Some specialist institutions such as art schools and music conservatoires have been largely ignoring the extensive guidance produced by quality watchdogs without seriously compromising their academic standards, it was claimed this week.
A report from the Quality Assurance Agency summarises the results of inspections at 24 specialist institutions, including the Institute of Education; the University of the Arts, London; and Trinity College of Music.
It found that "a relatively large number" were not engaging properly with the QAA's "academic infrastructure" - including codes, guidelines and benchmarks. But in general the institutions were "satisfactorily managing academic standards".
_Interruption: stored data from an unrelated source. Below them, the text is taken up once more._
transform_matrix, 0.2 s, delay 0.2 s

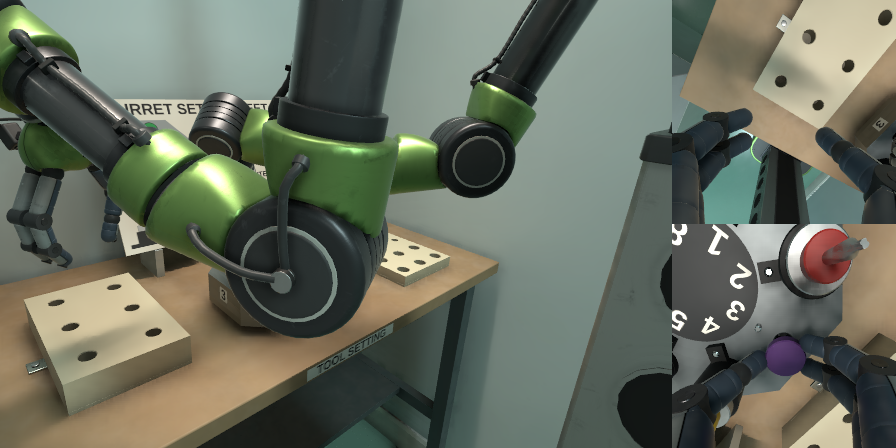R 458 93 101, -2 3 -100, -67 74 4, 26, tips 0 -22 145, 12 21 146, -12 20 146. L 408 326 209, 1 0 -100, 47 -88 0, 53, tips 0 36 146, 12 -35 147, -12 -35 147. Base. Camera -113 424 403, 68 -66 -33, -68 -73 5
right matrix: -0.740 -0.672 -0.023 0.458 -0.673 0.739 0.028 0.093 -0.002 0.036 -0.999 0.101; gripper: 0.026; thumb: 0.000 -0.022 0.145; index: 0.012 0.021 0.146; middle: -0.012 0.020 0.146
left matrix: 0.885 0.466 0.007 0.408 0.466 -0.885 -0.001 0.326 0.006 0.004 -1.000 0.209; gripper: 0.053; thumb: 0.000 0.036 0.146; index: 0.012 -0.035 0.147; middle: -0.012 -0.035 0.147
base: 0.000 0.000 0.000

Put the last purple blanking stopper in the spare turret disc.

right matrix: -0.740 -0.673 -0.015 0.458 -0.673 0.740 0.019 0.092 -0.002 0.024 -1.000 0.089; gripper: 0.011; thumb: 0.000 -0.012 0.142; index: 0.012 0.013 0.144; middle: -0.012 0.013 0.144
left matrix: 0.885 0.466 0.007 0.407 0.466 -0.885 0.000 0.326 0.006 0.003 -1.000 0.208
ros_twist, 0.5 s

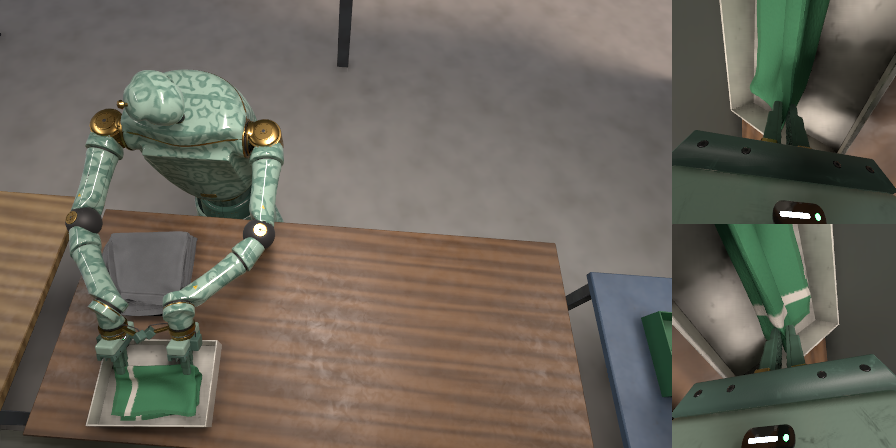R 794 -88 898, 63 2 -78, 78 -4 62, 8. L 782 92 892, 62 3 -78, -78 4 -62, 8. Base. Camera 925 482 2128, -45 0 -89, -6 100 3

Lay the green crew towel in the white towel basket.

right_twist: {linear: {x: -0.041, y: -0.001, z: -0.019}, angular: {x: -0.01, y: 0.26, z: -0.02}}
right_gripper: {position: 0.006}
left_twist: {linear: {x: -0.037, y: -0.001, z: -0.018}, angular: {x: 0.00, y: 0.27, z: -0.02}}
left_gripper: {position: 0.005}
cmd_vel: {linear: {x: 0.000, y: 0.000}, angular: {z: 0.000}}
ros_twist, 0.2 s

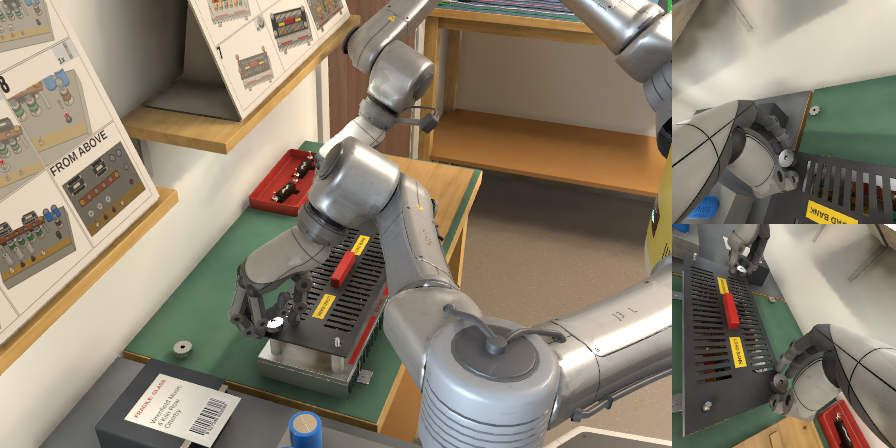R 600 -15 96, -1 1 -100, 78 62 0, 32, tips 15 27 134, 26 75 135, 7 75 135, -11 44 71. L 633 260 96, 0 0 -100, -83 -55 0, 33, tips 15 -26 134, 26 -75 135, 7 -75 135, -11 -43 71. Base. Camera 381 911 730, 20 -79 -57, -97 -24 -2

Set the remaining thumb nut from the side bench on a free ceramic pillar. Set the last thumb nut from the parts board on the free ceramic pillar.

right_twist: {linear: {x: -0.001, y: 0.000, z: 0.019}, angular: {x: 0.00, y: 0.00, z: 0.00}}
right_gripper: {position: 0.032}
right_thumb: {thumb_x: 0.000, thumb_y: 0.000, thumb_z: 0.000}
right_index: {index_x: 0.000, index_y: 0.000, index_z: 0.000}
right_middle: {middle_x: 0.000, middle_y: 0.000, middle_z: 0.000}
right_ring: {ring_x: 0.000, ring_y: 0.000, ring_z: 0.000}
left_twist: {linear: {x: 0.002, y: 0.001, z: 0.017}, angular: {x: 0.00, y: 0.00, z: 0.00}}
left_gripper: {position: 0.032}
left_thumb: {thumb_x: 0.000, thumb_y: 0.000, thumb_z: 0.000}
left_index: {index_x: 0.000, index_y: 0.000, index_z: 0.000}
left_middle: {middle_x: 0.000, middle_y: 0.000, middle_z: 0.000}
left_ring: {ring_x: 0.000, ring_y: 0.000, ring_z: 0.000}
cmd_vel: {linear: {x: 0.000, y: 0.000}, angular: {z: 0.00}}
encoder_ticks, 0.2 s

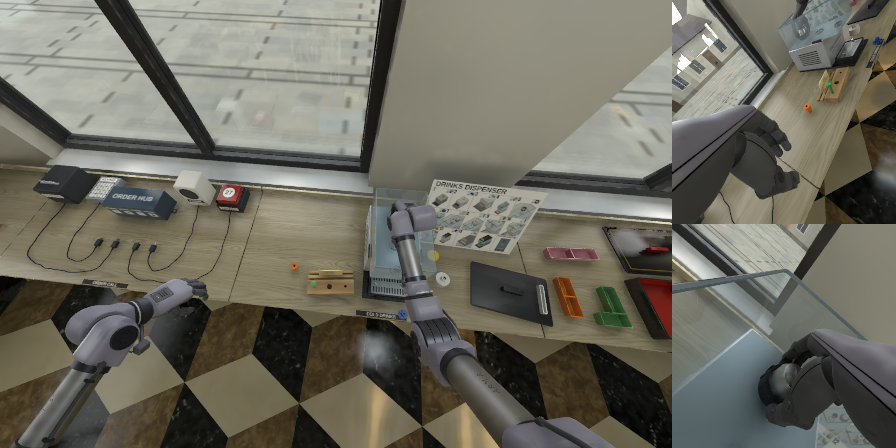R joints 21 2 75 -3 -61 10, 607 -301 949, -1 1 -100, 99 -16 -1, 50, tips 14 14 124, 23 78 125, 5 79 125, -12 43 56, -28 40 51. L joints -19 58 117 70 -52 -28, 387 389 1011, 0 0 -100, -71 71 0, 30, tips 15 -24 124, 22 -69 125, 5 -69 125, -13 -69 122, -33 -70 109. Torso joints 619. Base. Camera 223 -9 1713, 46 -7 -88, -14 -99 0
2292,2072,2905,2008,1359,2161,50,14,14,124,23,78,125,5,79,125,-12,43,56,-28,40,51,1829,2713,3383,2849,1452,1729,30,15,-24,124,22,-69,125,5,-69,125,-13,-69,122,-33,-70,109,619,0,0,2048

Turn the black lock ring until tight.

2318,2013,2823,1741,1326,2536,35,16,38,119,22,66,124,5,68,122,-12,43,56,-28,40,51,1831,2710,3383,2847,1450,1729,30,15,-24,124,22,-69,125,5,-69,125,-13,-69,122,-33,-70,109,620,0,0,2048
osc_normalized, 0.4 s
This apparent contradiction has led some critics to argue that institutions can manage well without the extensive QAA literature, which includes a ten-volume code of practice, benchmark statements about degree standards and detailed "programme specifications" stating what students can expect to learn.
Roger Cook, director of planning and development at Paisley University, said: "At the root of this is the flawed psychology of reviewers, if they think you know what you are doing generally they will overlook petty details like their academic infrastructure. If they think you're all over the place, then they cite the infrastructure as if it is a holy tome. The other implication is that the whole QAA exercise since 1992 has been a waste of money."
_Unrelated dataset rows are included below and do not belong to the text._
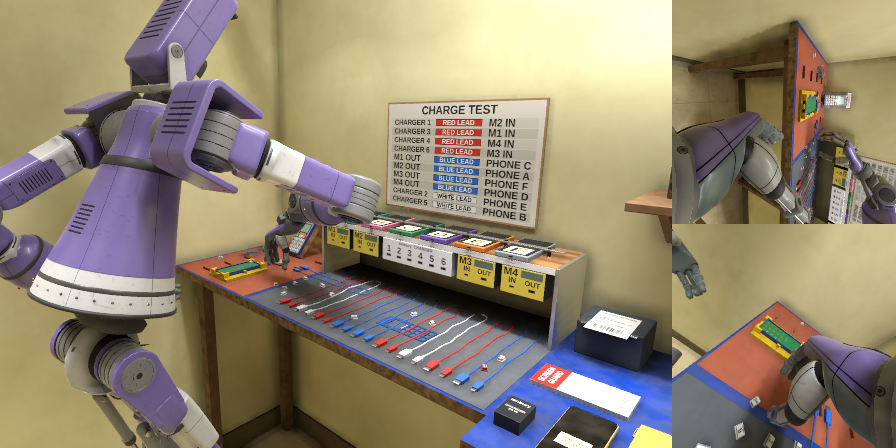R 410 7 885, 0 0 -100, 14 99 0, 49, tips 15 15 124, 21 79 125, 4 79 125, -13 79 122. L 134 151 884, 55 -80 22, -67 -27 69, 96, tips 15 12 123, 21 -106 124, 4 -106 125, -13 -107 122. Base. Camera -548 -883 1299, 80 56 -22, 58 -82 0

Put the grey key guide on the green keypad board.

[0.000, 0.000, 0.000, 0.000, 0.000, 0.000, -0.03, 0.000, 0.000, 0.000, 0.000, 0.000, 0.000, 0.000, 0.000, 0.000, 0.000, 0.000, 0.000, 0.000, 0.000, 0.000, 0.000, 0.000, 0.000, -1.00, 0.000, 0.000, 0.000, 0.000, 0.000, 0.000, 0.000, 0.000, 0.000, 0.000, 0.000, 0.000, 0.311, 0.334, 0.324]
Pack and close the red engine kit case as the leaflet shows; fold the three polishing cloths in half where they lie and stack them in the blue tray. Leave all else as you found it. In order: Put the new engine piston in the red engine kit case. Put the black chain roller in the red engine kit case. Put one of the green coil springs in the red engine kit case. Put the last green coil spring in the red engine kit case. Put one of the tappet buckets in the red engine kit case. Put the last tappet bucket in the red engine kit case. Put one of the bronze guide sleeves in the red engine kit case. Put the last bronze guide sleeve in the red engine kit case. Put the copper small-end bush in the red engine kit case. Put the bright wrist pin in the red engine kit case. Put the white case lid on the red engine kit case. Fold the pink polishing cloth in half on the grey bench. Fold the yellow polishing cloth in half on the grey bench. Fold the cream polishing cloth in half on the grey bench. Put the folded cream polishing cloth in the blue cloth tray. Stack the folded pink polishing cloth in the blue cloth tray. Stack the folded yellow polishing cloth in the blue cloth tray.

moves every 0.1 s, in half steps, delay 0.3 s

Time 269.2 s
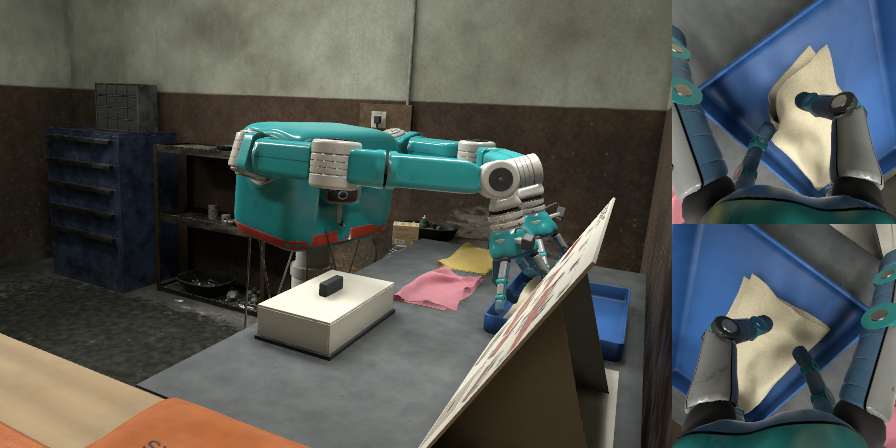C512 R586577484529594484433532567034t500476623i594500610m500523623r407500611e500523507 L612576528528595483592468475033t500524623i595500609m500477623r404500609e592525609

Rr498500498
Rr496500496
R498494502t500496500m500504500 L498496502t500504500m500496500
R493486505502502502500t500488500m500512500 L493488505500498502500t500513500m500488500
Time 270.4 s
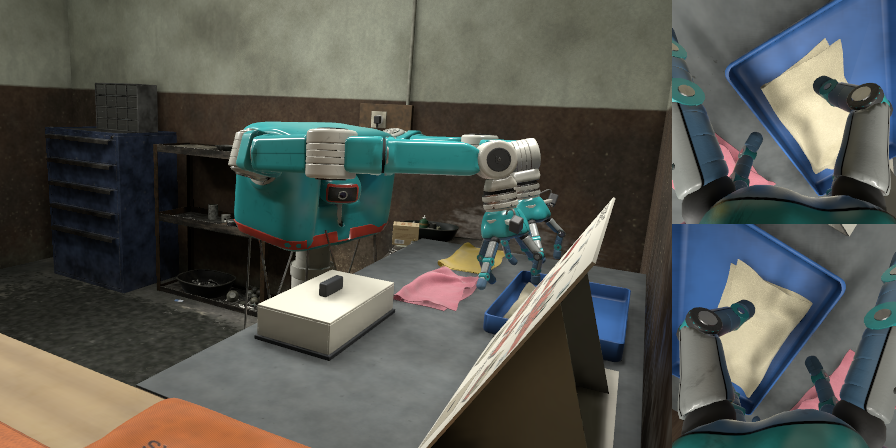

The QAA's report says one institution had only "limited and unsympathetic" engagement with the infrastructure, and "several" institutions had been advised to use the code of practice "more systematically".
The QAA told The Times Higher that it was wrong to conclude that smaller institutions do not need to use the infrastructure. "The paper makes a strong case for the need for specialist institutions to engage fully with the academic infrastructure if they are not to become marginalised," a spokeswoman said.